Cast: Bridget Fonda, Campbell Scott, Kyra Sedgwick, Sheila Kelley, Jim True, Bill Pullman & Matt Dillon
Crew: Written & Directed By: Cameron Crowe Produced By: Cameron Crowe & Richard Hashimoto DP: Ueli Steiger Editor: Richard Chew Costume Designer: Jane Ruhm Music By: Paul Westerberg
Theatrical Release Date: September 18, 1992
Laserdisc Release: January 20, 1992
VHS Release: February 11, 1992
DVD Release: February 23, 1999
- Warner Bros was not sold on the film’s title. They came up with a few alternatives including Addicted to Love, In the Midnight Hour, Love in Seattle, Leave Me a Message and Come as You Are.
- Cameron filmed more than 300 scenes (the final movie consists of about 200), researched and wrote even more. Cameron’s first cut ran 2 hours, 45 minutes.
- Jennifer Jason Leigh was originally going to play the role of Linda Powell. She dropped out to do Rush with Jason Patric.
- Cameron on Singles: “It’s about the lengths people go to make a connection with another person, the good advice and bad advice they get along the way.”
- William Arnold, film critic for the Seattle PI votes Say Anything and Singles as one of the Top 10 Landmark Events in Seattle Movie History.

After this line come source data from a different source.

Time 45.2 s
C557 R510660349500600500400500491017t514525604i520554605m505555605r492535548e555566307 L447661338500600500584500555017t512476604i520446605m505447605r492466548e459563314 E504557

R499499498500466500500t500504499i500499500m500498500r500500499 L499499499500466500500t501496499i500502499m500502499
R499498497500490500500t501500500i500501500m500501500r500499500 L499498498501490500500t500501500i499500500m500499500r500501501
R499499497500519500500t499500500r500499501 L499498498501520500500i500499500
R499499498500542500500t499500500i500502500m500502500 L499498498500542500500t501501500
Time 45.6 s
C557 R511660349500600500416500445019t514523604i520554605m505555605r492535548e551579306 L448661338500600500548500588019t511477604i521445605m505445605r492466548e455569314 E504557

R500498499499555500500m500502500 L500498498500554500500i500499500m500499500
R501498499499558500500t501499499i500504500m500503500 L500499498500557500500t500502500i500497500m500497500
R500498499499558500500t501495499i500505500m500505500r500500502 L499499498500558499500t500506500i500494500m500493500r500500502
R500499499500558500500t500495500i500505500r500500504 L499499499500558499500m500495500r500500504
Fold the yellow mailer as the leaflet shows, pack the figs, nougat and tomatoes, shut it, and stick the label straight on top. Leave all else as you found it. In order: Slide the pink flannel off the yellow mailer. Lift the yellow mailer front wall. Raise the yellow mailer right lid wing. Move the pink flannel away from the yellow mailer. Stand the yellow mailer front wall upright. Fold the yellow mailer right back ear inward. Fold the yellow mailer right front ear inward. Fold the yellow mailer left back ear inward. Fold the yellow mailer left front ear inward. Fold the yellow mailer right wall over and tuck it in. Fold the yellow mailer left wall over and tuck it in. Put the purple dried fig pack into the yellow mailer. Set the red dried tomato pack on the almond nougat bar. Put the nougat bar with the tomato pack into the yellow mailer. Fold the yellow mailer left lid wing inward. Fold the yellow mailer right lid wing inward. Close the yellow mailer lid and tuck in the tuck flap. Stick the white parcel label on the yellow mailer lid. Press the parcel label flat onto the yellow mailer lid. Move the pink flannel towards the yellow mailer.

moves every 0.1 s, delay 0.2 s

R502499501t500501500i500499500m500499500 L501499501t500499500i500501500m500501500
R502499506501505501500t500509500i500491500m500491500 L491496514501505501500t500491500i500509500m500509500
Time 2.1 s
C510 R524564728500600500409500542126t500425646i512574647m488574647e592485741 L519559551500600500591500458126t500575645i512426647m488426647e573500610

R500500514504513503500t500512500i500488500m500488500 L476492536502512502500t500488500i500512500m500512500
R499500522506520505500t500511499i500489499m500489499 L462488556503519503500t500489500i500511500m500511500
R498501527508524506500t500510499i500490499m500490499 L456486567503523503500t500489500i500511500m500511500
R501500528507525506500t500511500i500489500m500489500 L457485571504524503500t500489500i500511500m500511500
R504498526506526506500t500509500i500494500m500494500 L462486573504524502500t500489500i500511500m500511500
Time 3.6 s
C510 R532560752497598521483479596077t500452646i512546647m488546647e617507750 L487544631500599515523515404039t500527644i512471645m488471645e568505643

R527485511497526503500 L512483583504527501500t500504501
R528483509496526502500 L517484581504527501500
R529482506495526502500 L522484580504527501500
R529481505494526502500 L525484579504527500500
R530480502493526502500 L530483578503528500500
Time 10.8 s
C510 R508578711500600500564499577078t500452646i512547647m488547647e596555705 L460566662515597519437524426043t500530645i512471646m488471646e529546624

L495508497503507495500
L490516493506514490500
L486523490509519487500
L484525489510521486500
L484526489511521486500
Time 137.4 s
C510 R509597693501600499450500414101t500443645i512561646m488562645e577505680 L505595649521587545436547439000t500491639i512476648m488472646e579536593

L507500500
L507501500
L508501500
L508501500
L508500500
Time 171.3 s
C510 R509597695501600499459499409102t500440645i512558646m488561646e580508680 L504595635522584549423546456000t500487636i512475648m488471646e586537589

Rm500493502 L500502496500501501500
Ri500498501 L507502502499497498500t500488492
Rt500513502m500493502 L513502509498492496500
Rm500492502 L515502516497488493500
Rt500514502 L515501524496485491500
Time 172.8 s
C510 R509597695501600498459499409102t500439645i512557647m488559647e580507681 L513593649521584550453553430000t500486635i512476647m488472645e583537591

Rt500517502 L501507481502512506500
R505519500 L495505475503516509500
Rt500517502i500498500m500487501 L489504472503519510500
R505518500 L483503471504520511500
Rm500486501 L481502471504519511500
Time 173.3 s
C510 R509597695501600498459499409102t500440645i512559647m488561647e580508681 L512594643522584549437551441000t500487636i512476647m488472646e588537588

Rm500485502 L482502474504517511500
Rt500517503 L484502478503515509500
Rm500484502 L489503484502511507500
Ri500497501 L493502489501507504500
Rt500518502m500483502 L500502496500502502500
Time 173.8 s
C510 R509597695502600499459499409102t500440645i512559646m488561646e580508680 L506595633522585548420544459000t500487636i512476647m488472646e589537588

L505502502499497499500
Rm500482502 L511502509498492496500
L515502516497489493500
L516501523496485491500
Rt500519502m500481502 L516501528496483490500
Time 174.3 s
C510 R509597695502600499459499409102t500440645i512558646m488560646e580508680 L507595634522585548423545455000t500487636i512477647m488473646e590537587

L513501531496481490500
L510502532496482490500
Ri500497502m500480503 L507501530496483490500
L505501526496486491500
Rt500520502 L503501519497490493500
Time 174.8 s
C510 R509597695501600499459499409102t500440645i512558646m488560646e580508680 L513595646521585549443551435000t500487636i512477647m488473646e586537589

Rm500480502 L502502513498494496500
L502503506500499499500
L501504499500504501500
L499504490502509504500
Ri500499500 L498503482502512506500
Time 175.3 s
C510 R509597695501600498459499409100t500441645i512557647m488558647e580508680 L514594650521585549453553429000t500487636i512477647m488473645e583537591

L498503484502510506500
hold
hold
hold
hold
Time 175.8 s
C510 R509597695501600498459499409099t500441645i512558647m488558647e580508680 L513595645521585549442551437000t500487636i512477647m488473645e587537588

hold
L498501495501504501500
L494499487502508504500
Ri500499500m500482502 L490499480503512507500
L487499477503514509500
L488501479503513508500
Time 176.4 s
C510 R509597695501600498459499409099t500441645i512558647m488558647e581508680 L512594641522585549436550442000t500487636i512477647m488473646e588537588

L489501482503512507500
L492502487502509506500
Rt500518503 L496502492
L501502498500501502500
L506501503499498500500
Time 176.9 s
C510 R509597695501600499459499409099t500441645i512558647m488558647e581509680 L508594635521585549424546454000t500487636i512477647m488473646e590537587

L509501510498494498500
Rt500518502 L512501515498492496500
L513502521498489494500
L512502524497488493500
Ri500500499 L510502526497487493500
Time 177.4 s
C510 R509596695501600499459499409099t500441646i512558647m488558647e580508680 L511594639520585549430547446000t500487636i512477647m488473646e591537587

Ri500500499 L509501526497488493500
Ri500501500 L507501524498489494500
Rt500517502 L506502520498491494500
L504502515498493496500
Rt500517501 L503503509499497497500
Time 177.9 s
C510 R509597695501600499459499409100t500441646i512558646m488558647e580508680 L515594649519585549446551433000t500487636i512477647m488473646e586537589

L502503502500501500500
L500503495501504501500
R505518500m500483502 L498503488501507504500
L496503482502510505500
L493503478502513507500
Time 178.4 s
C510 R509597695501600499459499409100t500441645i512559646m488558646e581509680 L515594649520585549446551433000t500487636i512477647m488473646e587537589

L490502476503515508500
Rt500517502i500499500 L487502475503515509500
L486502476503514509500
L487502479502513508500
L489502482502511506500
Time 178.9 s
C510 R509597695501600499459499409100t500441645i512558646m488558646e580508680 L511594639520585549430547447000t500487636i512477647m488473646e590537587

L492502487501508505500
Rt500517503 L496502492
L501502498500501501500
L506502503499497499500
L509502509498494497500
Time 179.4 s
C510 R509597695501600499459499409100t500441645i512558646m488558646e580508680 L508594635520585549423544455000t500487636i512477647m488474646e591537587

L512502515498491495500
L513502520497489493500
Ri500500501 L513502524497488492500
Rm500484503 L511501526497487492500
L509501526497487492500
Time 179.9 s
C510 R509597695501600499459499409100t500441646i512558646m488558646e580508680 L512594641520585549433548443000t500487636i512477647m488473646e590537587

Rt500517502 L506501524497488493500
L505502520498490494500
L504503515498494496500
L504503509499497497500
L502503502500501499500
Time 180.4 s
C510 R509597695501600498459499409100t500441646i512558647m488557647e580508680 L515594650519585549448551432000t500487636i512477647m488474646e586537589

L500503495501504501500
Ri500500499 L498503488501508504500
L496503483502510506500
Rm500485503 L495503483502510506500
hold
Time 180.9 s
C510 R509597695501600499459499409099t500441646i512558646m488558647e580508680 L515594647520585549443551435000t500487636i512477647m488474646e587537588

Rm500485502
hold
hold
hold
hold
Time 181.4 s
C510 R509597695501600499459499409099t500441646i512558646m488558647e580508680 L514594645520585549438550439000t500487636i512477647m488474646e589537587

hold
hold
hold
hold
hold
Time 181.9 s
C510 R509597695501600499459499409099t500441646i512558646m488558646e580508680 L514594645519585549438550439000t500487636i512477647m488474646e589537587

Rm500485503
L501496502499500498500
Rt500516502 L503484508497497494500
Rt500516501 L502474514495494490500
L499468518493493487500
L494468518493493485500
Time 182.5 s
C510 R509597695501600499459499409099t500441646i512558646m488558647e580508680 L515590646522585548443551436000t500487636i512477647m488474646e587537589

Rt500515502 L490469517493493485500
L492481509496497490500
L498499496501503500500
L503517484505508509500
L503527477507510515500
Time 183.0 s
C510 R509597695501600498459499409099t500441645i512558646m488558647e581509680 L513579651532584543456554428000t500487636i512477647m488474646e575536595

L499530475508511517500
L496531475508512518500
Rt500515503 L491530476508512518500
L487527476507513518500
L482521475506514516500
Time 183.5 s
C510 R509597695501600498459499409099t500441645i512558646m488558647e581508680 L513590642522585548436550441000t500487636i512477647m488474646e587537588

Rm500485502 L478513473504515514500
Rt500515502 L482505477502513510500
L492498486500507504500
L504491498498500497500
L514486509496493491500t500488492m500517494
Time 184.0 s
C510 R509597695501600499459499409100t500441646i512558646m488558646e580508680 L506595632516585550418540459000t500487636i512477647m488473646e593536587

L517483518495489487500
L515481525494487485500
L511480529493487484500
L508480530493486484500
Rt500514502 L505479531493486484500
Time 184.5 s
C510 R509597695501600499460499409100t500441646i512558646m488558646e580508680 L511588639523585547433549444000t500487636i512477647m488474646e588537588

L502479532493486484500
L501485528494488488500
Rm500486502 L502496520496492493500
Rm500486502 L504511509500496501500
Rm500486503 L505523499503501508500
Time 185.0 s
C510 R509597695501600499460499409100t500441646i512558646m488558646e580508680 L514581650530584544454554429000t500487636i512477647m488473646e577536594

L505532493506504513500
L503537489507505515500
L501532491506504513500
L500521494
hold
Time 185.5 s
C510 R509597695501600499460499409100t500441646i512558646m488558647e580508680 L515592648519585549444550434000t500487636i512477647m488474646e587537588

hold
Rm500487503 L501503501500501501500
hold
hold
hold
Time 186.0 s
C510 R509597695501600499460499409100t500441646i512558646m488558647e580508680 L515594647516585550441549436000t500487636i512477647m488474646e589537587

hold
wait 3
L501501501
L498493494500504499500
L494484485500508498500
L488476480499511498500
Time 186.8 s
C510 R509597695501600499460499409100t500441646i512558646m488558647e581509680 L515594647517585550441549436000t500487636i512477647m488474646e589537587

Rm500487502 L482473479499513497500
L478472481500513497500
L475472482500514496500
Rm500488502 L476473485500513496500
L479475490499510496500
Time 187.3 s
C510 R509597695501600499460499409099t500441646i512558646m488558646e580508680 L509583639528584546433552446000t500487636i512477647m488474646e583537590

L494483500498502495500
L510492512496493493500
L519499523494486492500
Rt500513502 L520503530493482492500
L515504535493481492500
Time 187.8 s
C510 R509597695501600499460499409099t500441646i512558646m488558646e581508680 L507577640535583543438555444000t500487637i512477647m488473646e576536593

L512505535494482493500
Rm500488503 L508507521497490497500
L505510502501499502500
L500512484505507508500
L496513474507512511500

- Cameos to look out for include director Tim Burton (as the date video director); Eric Stoltz (The Mime); Drug Store Cashier (Jeremy Piven); Tom Skerritt (The Mayor); Sportscaster Wayne Cody interviews former Supersonics basketball star Xavier McDaniel; Peter Horton (the bicyclist date); singer TAD accidentally picks up a phone call from Janet (Bridget Fonda); Sub Pop records cofounder Bruce Pavitt tries to land a date on video; filmmaker Gus Van Sant (My Own Private Idaho) and Mudhoney vocalist Mark Arm load furniture; Soundgarden singer Chris Cornell watches a car self-destruct; legendary Seattle stage diver Larry Steiner moshes during a concert and Cameron playing a rock journalist interviewing Cliff Poncier.
- Paul Giamatti, in one of his first roles, utters the line (“What?!”) when Steve and Linda stare at him making out with someone in the coffee shop.
- Cameron talked about some of the cameos in a September 13, 1992 snippet from Newsday:
- Eric Stoltz is unrecognizable as a street mime. Since he’s Fonda’s real-life steady, he was available. How did Batman Returns director Tim Burton turn up for his big-screen acting debut playing a filmmaker for a video dating service? “We just asked him,” said Crowe at the Montreal World Film Festival, where Singles was screened in competition. To get Tom Skerritt to play Seattle’s mayor was even easier – “Tom’s a local who had the day off. He donated his salary to charity.” Peter Horton’s brief appearance as Sheila Kelly’s dreamy, bicycle-riding video date was squeezed in between plane flights. “Peter was directing in Vancouver and came through for an afternoon because he was on his way home. He was a little distressed,” Crowe laughed, “to see he was on a bicycle again. But it proves that Gary from thirtysomething could have a life elsewhere.”
- Pearl Jam (Eddie Vedder, Jeff Ament & Stone Gossard) play Matt Dillon’s bandmates in the fictional group Citizen Dick.
- Citizen Dick perform the song “Touch Me I’m Dick,” which is really just the Mudhoney song “Touch Me I’m Sick” with a few lyrical alterations.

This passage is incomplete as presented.